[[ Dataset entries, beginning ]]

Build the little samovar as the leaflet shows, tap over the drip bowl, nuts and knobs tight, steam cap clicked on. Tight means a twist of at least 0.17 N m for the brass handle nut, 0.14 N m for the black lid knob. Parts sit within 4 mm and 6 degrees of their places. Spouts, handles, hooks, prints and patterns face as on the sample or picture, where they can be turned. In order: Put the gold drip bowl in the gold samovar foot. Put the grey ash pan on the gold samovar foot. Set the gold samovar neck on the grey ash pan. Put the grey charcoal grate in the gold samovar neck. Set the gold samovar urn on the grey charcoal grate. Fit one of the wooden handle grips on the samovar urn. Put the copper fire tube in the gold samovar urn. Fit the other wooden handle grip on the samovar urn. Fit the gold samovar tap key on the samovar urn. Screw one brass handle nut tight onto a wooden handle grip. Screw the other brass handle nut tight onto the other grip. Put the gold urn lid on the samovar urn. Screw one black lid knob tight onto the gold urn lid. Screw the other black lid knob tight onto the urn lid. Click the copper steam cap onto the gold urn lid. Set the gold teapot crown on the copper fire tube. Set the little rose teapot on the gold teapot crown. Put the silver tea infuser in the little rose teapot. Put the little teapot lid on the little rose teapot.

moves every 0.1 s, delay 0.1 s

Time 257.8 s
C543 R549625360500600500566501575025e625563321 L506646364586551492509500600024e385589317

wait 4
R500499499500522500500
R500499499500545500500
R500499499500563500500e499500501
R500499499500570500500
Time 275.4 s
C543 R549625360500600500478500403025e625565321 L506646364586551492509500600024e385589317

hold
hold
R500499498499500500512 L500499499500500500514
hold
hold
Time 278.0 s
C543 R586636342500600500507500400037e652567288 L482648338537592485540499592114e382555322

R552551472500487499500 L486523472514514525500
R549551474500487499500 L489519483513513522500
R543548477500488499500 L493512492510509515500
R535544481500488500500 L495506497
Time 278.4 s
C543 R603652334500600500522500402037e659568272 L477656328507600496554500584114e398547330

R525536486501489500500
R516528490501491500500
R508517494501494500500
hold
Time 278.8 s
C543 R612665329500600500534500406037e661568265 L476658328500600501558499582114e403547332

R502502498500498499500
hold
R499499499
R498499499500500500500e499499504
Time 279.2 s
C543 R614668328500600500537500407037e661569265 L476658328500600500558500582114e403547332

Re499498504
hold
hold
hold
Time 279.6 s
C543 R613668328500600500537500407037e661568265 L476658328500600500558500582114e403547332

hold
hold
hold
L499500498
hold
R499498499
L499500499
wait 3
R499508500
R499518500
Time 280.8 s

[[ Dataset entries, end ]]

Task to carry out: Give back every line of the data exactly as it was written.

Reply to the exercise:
Build the little samovar as the leaflet shows, tap over the drip bowl, nuts and knobs tight, steam cap clicked on. Tight means a twist of at least 0.17 N m for the brass handle nut, 0.14 N m for the black lid knob. Parts sit within 4 mm and 6 degrees of their places. Spouts, handles, hooks, prints and patterns face as on the sample or picture, where they can be turned. In order: Put the gold drip bowl in the gold samovar foot. Put the grey ash pan on the gold samovar foot. Set the gold samovar neck on the grey ash pan. Put the grey charcoal grate in the gold samovar neck. Set the gold samovar urn on the grey charcoal grate. Fit one of the wooden handle grips on the samovar urn. Put the copper fire tube in the gold samovar urn. Fit the other wooden handle grip on the samovar urn. Fit the gold samovar tap key on the samovar urn. Screw one brass handle nut tight onto a wooden handle grip. Screw the other brass handle nut tight onto the other grip. Put the gold urn lid on the samovar urn. Screw one black lid knob tight onto the gold urn lid. Screw the other black lid knob tight onto the urn lid. Click the copper steam cap onto the gold urn lid. Set the gold teapot crown on the copper fire tube. Set the little rose teapot on the gold teapot crown. Put the silver tea infuser in the little rose teapot. Put the little teapot lid on the little rose teapot.

moves every 0.1 s, delay 0.1 s

Time 257.8 s
C543 R549625360500600500566501575025e625563321 L506646364586551492509500600024e385589317

wait 4
R500499499500522500500
R500499499500545500500
R500499499500563500500e499500501
R500499499500570500500
Time 275.4 s
C543 R549625360500600500478500403025e625565321 L506646364586551492509500600024e385589317

hold
hold
R500499498499500500512 L500499499500500500514
hold
hold
Time 278.0 s
C543 R586636342500600500507500400037e652567288 L482648338537592485540499592114e382555322

R552551472500487499500 L486523472514514525500
R549551474500487499500 L489519483513513522500
R543548477500488499500 L493512492510509515500
R535544481500488500500 L495506497
Time 278.4 s
C543 R603652334500600500522500402037e659568272 L477656328507600496554500584114e398547330

R525536486501489500500
R516528490501491500500
R508517494501494500500
hold
Time 278.8 s
C543 R612665329500600500534500406037e661568265 L476658328500600501558499582114e403547332

R502502498500498499500
hold
R499499499
R498499499500500500500e499499504
Time 279.2 s
C543 R614668328500600500537500407037e661569265 L476658328500600500558500582114e403547332

Re499498504
hold
hold
hold
Time 279.6 s
C543 R613668328500600500537500407037e661568265 L476658328500600500558500582114e403547332

hold
hold
hold
L499500498
hold
R499498499
L499500499
wait 3
R499508500
R499518500
Time 280.8 s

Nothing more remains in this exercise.